Imaging of a Copper Pillar Cross-section using the TESCAN UHR Triglav™ SEM Column

Copper pillar bumping is intended as a replacement to traditional solder bumping. In the solder bump process, a bump is formed on the chip and on the package substrate and they are connected by reflow. During the reflow the solder bumps collapse and do not retain their height in two directions. Moreover, the solder bumps occupy a larger space than the pitch of a pad on the chip. Copper pillar technology promotes a fine pitch, flip chip process, which is vital for today’s portable devices and for future portable devices.

TESCAN UHR-SEM/Plasma FIB XEIA3 Microscope

The TESCAN UHR-SEM/plasma FIB XEIA3 microscope has been used to prepare and observe copper pillar cross-sections. Cross-sectioning plays a crucial role in failure analysis in the semiconductor industry. A cross-section which has been well prepared will often provide physical evidence of the failure mode. In the case of copper pillar technology, for example, cross-sectioning is ideal for inspecting interfaces and providing evidence of nonwetting or delamination, inspecting the bottoms of etch holes such as vias and contacts and characterizing thin-film metal and interlevel dielectric thicknesses.

Overview of the Cu pillar imaged at 5 keV with the Low-Energy BSE (LE-BSE) detector showing strong material contrast between SnAg, Ni, Cu and the Si substrate.

Figure 1. Overview of the Cu pillar imaged at 5 keV with the Low-Energy BSE (LE-BSE) detector showing strong material contrast between SnAg, Ni, Cu and the Si substrate.

Right corner of the copper pillar. Imaged acquired at 5 keV with the LE-BSE detector shows channelling grain contrast on Cu forming the base of the pillar and top metal Al layer. Inspection of underfill filling quality and under bump metallurgy layers is also possible.
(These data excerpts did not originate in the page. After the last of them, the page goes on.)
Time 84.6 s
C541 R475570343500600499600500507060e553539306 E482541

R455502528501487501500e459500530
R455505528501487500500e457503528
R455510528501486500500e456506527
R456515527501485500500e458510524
Figure 2. Right corner of the copper pillar. Imaged acquired at 5 keV with the LE-BSE detector shows channelling grain contrast on Cu forming the base of the pillar and top metal Al layer. Inspection of underfill filling quality and under bump metallurgy layers is also possible.

 Detailed image of the transistor and integrated circuit layers located below the pillar. Image acquired at 5 keV with the Mid-Angle BSE detector.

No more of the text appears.